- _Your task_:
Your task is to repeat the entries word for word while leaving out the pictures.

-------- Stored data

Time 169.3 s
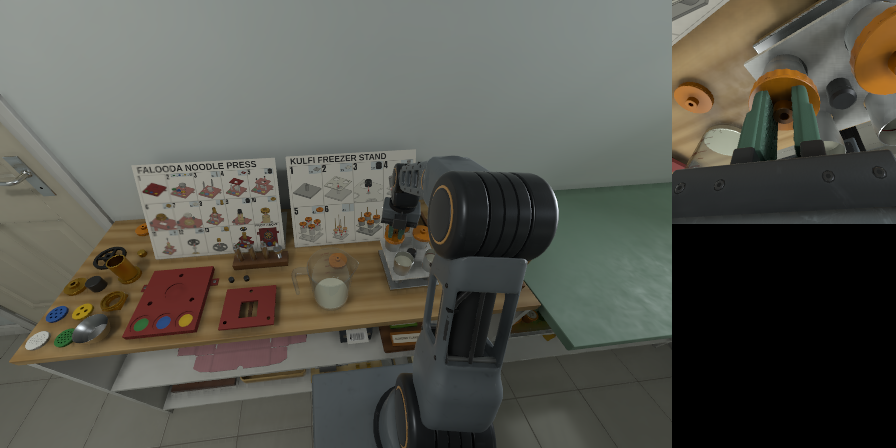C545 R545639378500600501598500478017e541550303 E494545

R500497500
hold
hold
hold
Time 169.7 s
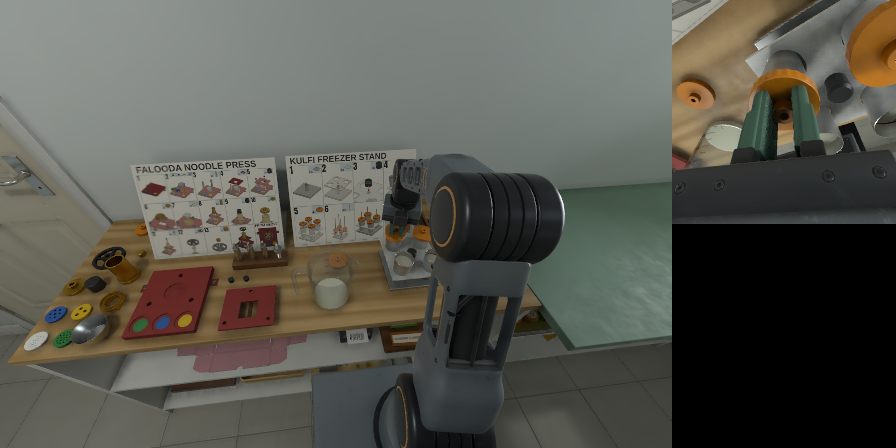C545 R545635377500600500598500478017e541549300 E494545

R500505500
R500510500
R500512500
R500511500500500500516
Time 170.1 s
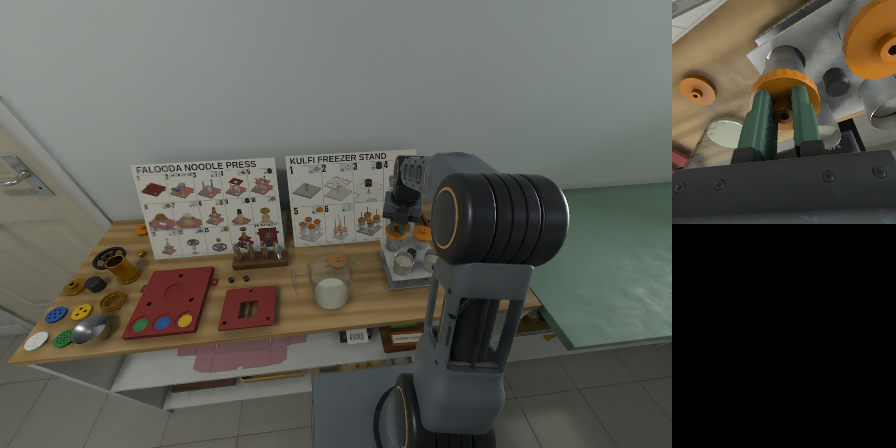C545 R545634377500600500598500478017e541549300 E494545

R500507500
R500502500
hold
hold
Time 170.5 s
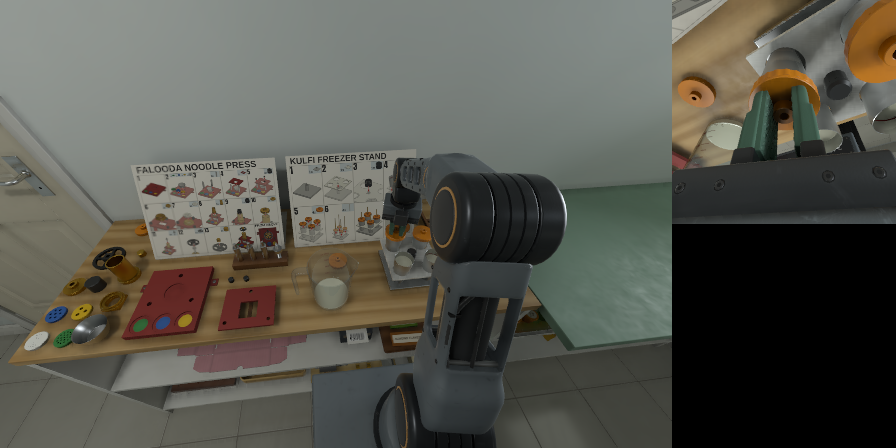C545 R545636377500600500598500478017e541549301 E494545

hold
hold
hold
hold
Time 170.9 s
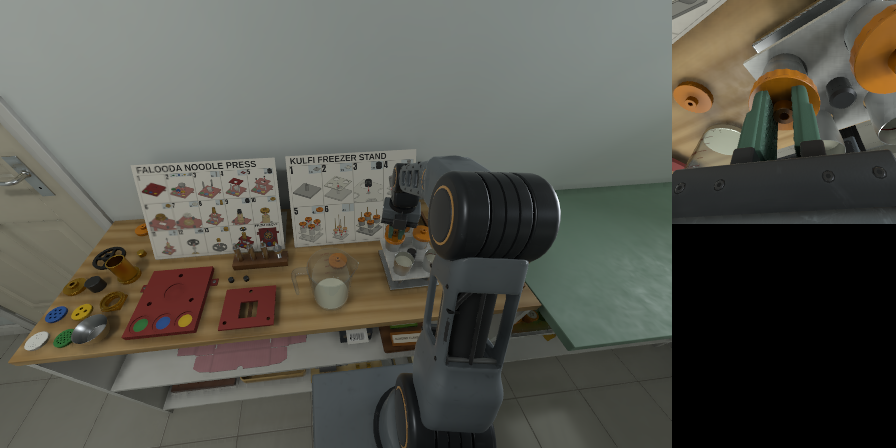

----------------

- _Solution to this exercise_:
Time 169.3 s
C545 R545639378500600501598500478017e541550303 E494545

R500497500
hold
hold
hold
Time 169.7 s
C545 R545635377500600500598500478017e541549300 E494545

R500505500
R500510500
R500512500
R500511500500500500516
Time 170.1 s
C545 R545634377500600500598500478017e541549300 E494545

R500507500
R500502500
hold
hold
Time 170.5 s
C545 R545636377500600500598500478017e541549301 E494545

hold
hold
hold
hold
Time 170.9 s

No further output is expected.